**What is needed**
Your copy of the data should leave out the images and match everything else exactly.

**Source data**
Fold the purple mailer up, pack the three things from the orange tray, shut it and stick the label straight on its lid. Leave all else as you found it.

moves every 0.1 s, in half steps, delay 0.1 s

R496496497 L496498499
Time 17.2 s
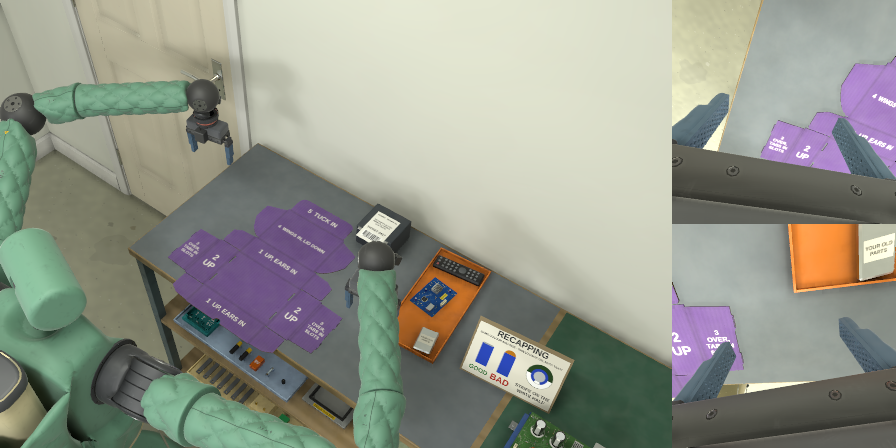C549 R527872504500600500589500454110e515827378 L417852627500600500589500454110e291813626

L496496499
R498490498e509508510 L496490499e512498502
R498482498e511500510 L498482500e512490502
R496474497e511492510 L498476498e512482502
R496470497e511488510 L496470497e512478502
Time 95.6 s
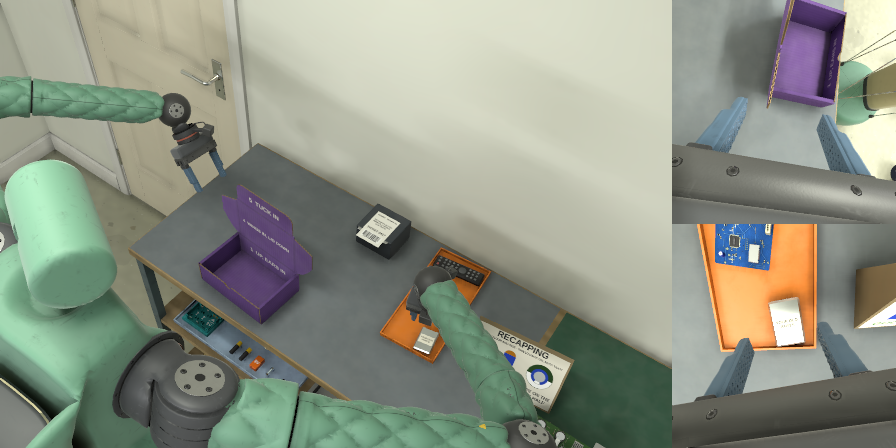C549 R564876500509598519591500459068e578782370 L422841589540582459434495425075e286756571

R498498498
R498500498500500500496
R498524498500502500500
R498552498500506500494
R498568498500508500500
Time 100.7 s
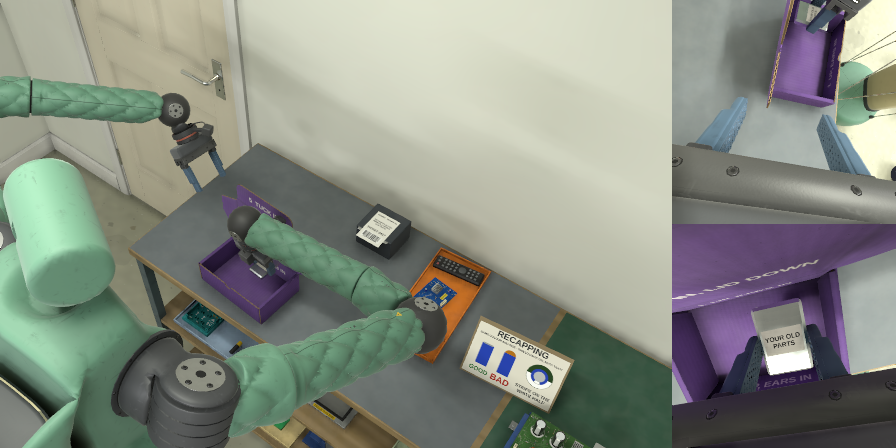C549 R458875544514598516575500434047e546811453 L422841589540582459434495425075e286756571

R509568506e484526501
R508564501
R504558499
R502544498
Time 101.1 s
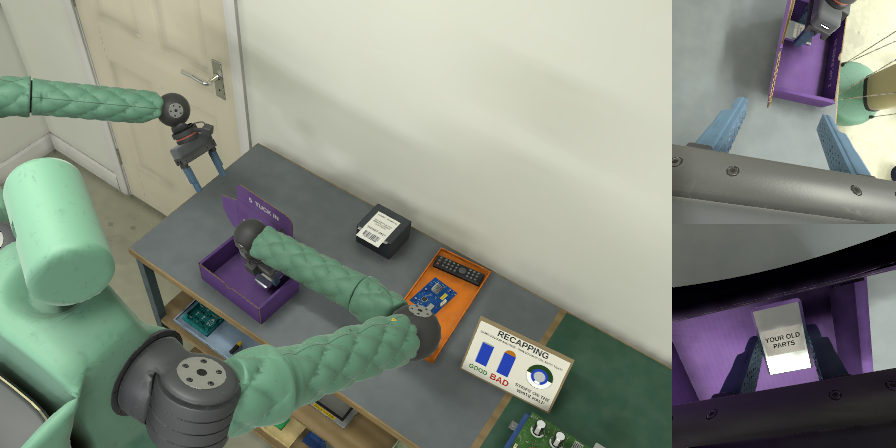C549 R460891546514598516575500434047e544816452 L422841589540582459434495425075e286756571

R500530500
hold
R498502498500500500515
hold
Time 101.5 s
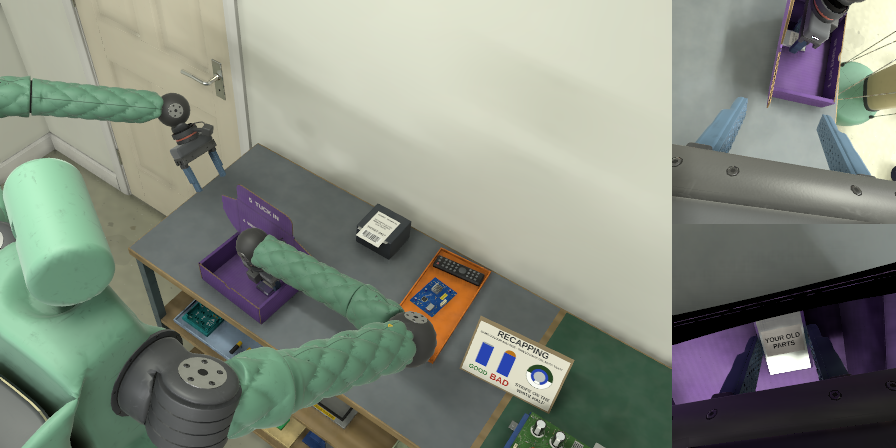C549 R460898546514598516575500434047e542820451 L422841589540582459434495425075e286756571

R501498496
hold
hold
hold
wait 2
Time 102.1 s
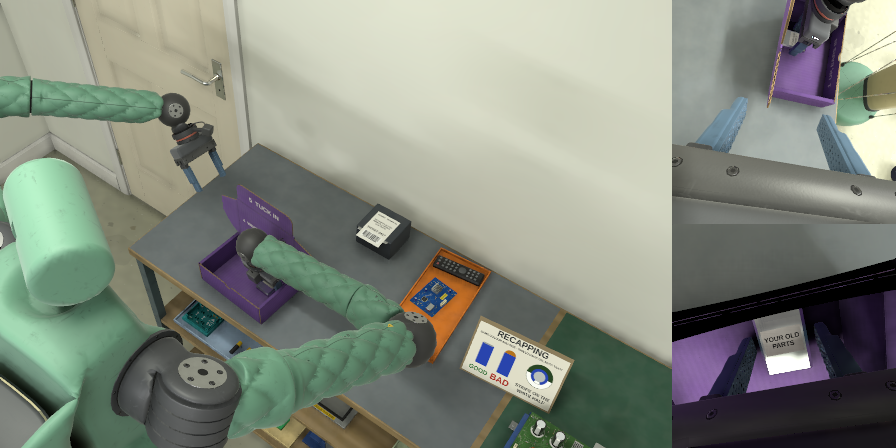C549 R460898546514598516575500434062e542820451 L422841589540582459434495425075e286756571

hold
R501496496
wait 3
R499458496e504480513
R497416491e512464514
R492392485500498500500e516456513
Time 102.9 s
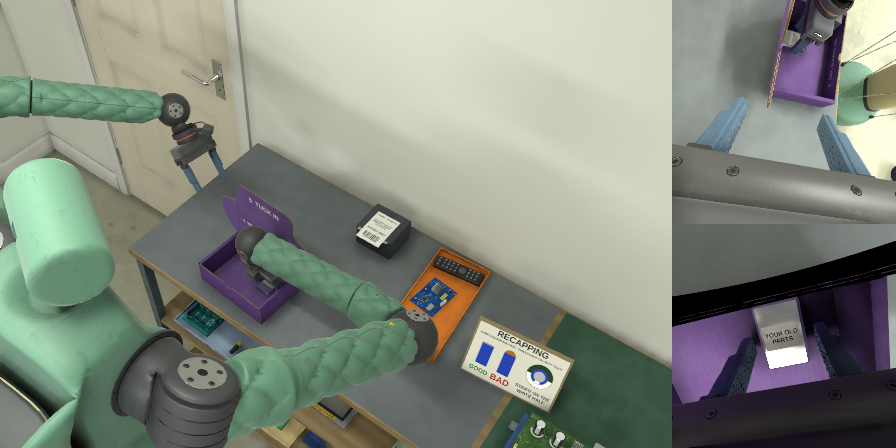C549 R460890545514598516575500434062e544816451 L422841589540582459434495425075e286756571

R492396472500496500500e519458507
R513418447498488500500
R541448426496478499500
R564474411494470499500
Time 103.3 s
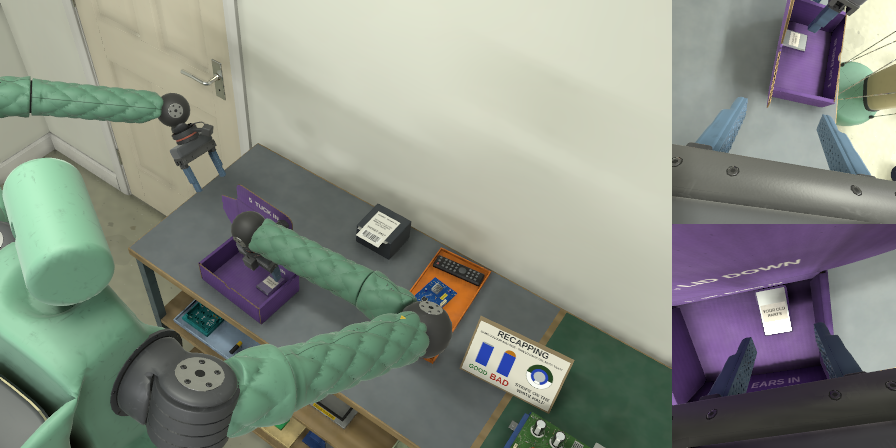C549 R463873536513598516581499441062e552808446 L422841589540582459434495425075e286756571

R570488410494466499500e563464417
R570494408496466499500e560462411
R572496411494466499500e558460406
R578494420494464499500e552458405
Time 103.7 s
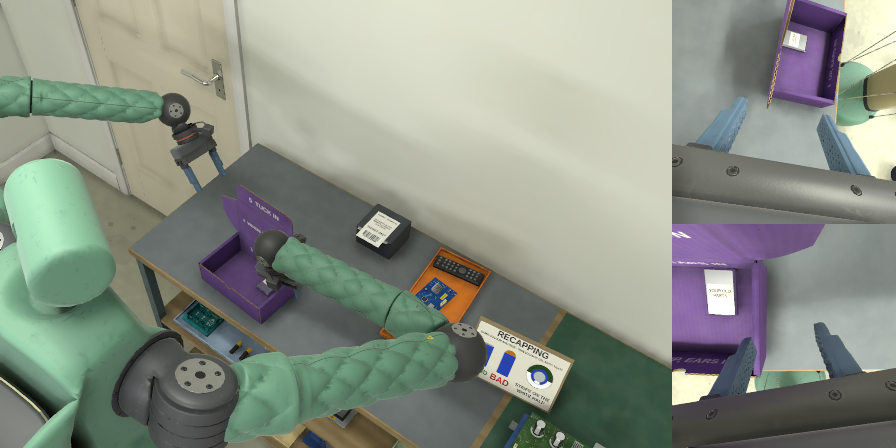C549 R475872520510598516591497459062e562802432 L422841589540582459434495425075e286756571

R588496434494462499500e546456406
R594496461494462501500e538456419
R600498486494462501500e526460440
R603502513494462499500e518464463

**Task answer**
Fold the purple mailer up, pack the three things from the orange tray, shut it and stick the label straight on its lid. Leave all else as you found it.

moves every 0.1 s, in half steps, delay 0.1 s

R496496497 L496498499
Time 17.2 s
C549 R527872504500600500589500454110e515827378 L417852627500600500589500454110e291813626

L496496499
R498490498e509508510 L496490499e512498502
R498482498e511500510 L498482500e512490502
R496474497e511492510 L498476498e512482502
R496470497e511488510 L496470497e512478502
Time 95.6 s
C549 R564876500509598519591500459068e578782370 L422841589540582459434495425075e286756571

R498498498
R498500498500500500496
R498524498500502500500
R498552498500506500494
R498568498500508500500
Time 100.7 s
C549 R458875544514598516575500434047e546811453 L422841589540582459434495425075e286756571

R509568506e484526501
R508564501
R504558499
R502544498
Time 101.1 s
C549 R460891546514598516575500434047e544816452 L422841589540582459434495425075e286756571

R500530500
hold
R498502498500500500515
hold
Time 101.5 s
C549 R460898546514598516575500434047e542820451 L422841589540582459434495425075e286756571

R501498496
hold
hold
hold
wait 2
Time 102.1 s
C549 R460898546514598516575500434062e542820451 L422841589540582459434495425075e286756571

hold
R501496496
wait 3
R499458496e504480513
R497416491e512464514
R492392485500498500500e516456513
Time 102.9 s
C549 R460890545514598516575500434062e544816451 L422841589540582459434495425075e286756571

R492396472500496500500e519458507
R513418447498488500500
R541448426496478499500
R564474411494470499500
Time 103.3 s
C549 R463873536513598516581499441062e552808446 L422841589540582459434495425075e286756571

R570488410494466499500e563464417
R570494408496466499500e560462411
R572496411494466499500e558460406
R578494420494464499500e552458405
Time 103.7 s
C549 R475872520510598516591497459062e562802432 L422841589540582459434495425075e286756571

R588496434494462499500e546456406
R594496461494462501500e538456419
R600498486494462501500e526460440
R603502513494462499500e518464463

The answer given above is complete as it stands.